New .py file - please correct me if anything is wrong

How do I pass the params to Run a spark version which in different path ?
Pass a jar which in different path
Is it the right way to pass the parameters like shown below?

Is it possible to pass certain start & end date manually for the job to run?

from airflow import DAG

from airflow.contrib.operators.spark_submit_operator import SparkSubmitOperator
from airflow.utils import timezone


DEFAULT_DATE = timezone.datetime(2017, 1, 1)

args = {
    'owner': 'airflow',
    'start_date': DEFAULT_DATE
}
dag = DAG('test_dag_id', default_args=args)

_config = {
    'config' : '/a/b/c/d/prod.config' 
    'master' : 'yarn'
    'deploy-mode' : 'client'
    'sparkMaster' : 'yarnclient'
    'class' : 'core.Driver' 
    'driver_classpath': 'parquet.jar',
    'jars': '/a/b/c/d/test.jar',
    'total_executor_cores': 4,
    'executor_cores': 1,
    'EXECUTORS_MEM': '8G',
    'EXECUTORS_NUM': 500,
    'executor-cores' : '1',
    'driver-memory' : '8G',
    'JOB_NAME' : ' ',
    'QUEUE' : ' ',
    'verbose' : ' '
    'start_date' : ' '
    'end_date' : ' '
    ]
}

operator = SparkSubmitOperator(
    task_id='spark_submit_job',
    dag=dag,
    **_config
)

I added an example to my answer below.
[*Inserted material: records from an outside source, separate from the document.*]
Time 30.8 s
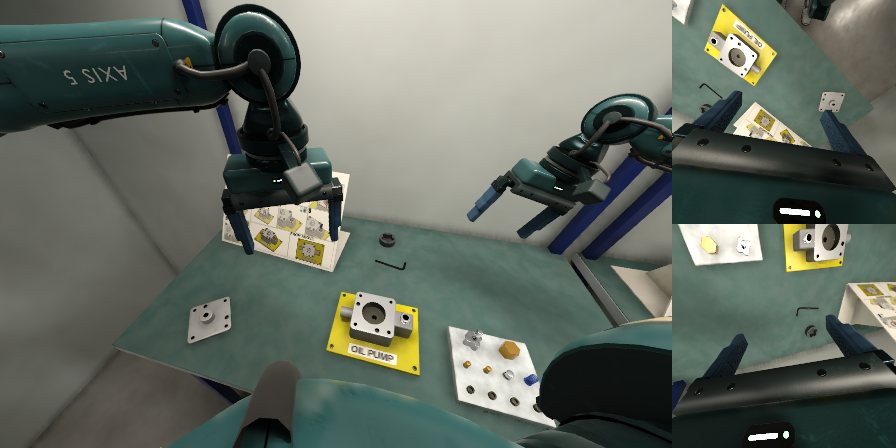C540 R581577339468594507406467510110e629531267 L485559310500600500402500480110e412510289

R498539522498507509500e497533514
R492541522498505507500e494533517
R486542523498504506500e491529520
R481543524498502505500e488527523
Let me know if there's anything that is unclear! — Taylor D. Edmiston, Apr 21 '18 at 16:14

Taylor D. Edmiston · Answer 1 · 2018-04-22T04:02:17.670

The start date is something you set once, and it's intended to be set absolutely, not relative to the current day.

Like this:

from airflow import DAG

dag = DAG(
    ...
    start_date=datetime.datetime(2018, 4, 13),
)

It's possible to set start date as a delta like datetime.timedelta(days=7), but this is not recommended, since it would change the start date if you were to delete the DAG (including all references such as DAG runs, task instances, etc) and run it again from scratch on another day. The best practice is for DAGs to be idempotent.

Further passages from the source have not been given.